Yugma Foundation bersama Yayasan Rancage Manunggal Rasa melakukan silaturahmi budaya dengan pendiri Yayasan Bambu Indonesia, Ki Jatnika Nanggamiharja, dalam rangka memperkuat gerakan pelestarian budaya dan strategi mengenalkan nilai-nilai budaya kepada generasi muda, khususnya generasi Z dan Alpha.
Pertemuan tersebut dihadiri oleh Ketua Yugma Foundation, Suherlan, Ketua Bidang Budaya Yugma Foundation, Rizky Prima Yustianto, Wakil Sekretaris Yugma Foundation, Syaeful, serta perwakilan Yayasan Rancage Manunggal Rasa, yakni Denny J. Wikartadirdja dan Yan Yan.
Dalam dialog budaya tersebut, Suherlan menekankan pentingnya pembekalan budaya Nusantara bagi Calon Pekerja Migran Indonesia (CPMI). Menurutnya, pekerja migran bukan hanya tenaga kerja, tetapi juga entrepreneurs sekaligus duta budaya yang membawa identitas bangsa di negara penempatan.
“Yugma Foundation memandang bahwa setiap Calon Pekerja Migran Indonesia perlu dibekali pemahaman budaya Nusantara. Mereka bukan sekadar pekerja, tetapi juga representasi bangsa. Dengan bekal budaya yang kuat, mereka dapat menjadi duta, entrepreneur, sekaligus agen yang memperkenalkan nilai-nilai luhur Indonesia di berbagai negara,” ujar Suherlan.

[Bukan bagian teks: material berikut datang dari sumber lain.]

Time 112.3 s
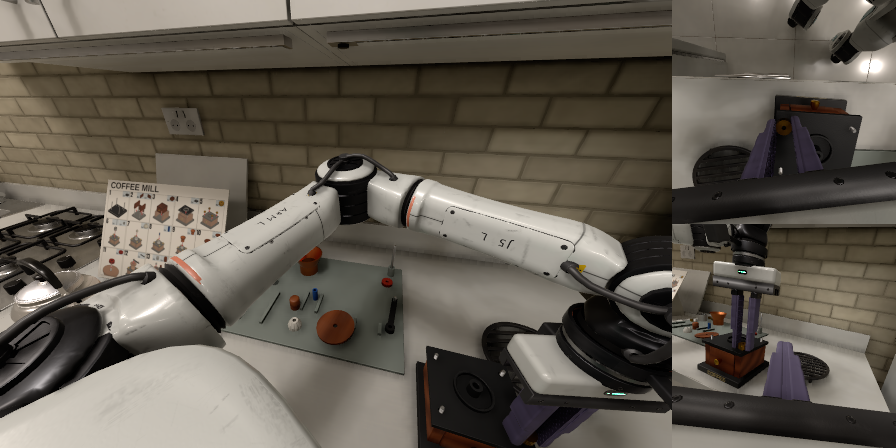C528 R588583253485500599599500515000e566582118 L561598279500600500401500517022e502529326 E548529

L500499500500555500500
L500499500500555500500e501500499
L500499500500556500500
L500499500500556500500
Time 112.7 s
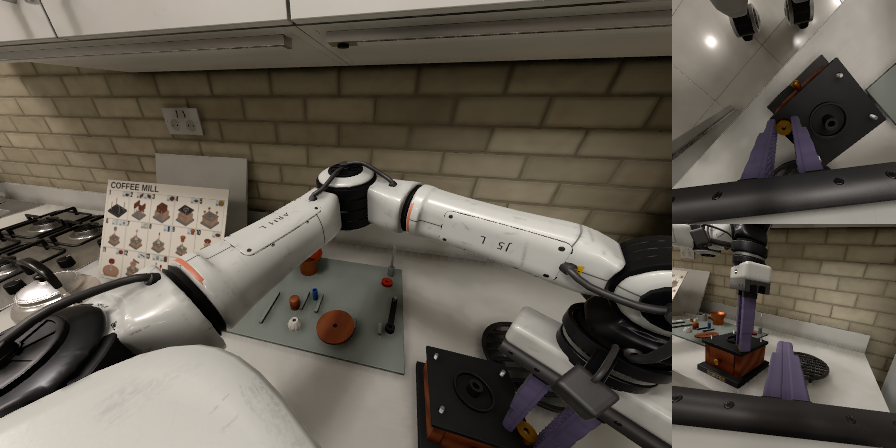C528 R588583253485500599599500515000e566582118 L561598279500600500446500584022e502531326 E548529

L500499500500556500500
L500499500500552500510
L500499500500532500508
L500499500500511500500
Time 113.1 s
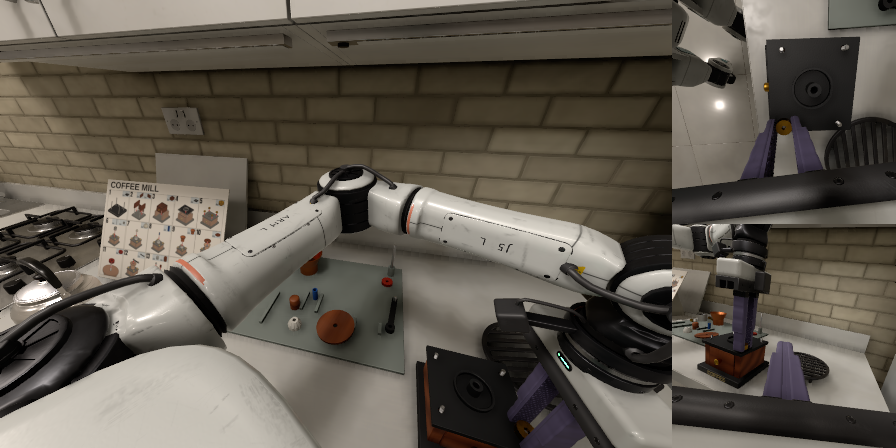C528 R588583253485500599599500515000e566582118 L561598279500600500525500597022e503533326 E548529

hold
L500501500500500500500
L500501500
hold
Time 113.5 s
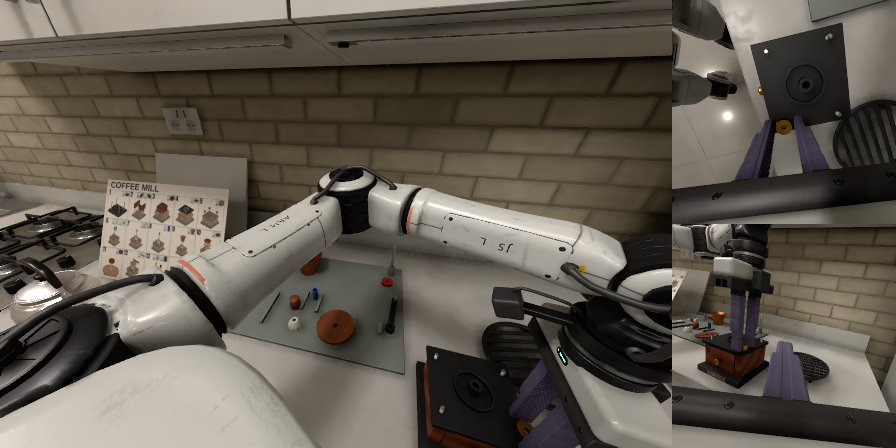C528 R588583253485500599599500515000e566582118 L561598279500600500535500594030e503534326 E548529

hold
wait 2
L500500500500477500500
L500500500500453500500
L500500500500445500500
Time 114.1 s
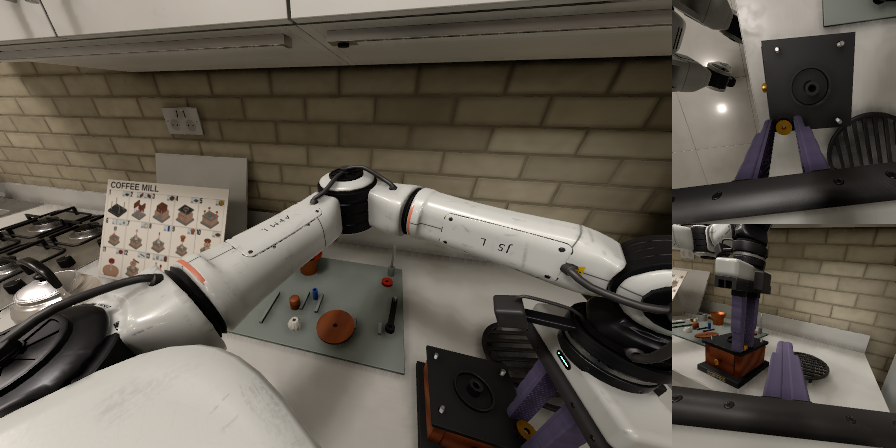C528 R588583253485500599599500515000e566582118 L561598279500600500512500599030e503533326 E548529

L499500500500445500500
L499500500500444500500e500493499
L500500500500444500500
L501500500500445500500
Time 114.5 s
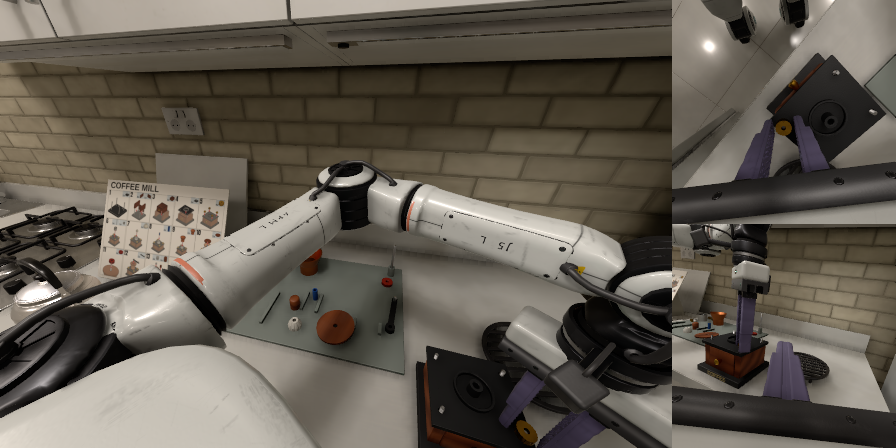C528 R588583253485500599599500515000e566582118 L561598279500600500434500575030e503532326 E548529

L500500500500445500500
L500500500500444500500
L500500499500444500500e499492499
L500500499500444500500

Budayawan dan pendiri Yayasan Bambu Indonesia, Ki Jatnika Nanggamiharja, memberikan apresiasi atas inisiatif kolaboratif dalam penguatan budaya.

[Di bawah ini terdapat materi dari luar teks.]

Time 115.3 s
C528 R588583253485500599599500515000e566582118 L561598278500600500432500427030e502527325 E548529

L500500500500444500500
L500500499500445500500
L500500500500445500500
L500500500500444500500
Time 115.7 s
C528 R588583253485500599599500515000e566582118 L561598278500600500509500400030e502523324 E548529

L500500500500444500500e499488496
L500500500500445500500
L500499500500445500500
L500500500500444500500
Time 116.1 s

“Budaya itu hidup jika diwariskan. Generasi muda harus diberi ruang untuk mengalami, merasakan, dan mempraktikkan budaya, bukan hanya mempelajarinya. Inisiatif seperti ini penting agar nilai-nilai budaya tidak tercerabut dari akarnya,” tutur Ki Jatnika.

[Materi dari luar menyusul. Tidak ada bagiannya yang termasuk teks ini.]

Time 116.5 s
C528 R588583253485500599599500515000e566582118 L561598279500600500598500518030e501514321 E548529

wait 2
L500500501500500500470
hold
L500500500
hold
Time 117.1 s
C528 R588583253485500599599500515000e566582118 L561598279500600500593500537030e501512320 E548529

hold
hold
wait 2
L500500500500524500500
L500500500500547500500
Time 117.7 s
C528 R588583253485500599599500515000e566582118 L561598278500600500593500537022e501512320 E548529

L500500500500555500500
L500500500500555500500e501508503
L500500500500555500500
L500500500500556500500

Beliau juga menekankan pentingnya pendekatan kreatif, visual, dan teknologi untuk menyentuh generasi Z dan Alpha yang hidup di era digital.
Perwakilan Yayasan Rancage Manunggal Rasa, Denny J. Wikartadirdja, menekankan perlunya ekosistem kolaboratif antar-lembaga untuk memastikan pelestarian budaya berjalan berkesinambungan.
“Kita perlu membangun jejaring dan program yang konkret. Pelestarian budaya tidak bisa dilakukan sendiri. Butuh sinergi antara lembaga, komunitas, dan masyarakat. Dengan kolaborasi, budaya bisa menjadi kekuatan bangsa,” ujar Denny.
Dari sisi pengembangan program budaya di kalangan generasi muda, Rizky Prima Yustianto menyoroti strategi pendekatan yang relevan bagi generasi kekinian.
“Generasi Z dan Alpha membutuhkan pendekatan baru. Konten visual, digital storytelling, workshop kreatif, dan aktivitas berbasis pengalaman harus dikembangkan. Tugas kita adalah membuat budaya terasa ‘dekat’ dan relevan di kehidupan mereka,” jelas Rizky.
Arah Kolaborasi ke Depan
Pertemuan ini menjadi langkah awal untuk memperkuat kolaborasi dalam pengembangan program budaya, pendidikan karakter berbasis budaya, serta pembekalan budaya bagi Calon Pekerja Migran Indonesia. Seluruh pihak sepakat untuk menindaklanjuti pertemuan ini dengan program yang lebih terstruktur dan melibatkan generasi muda secara langsung.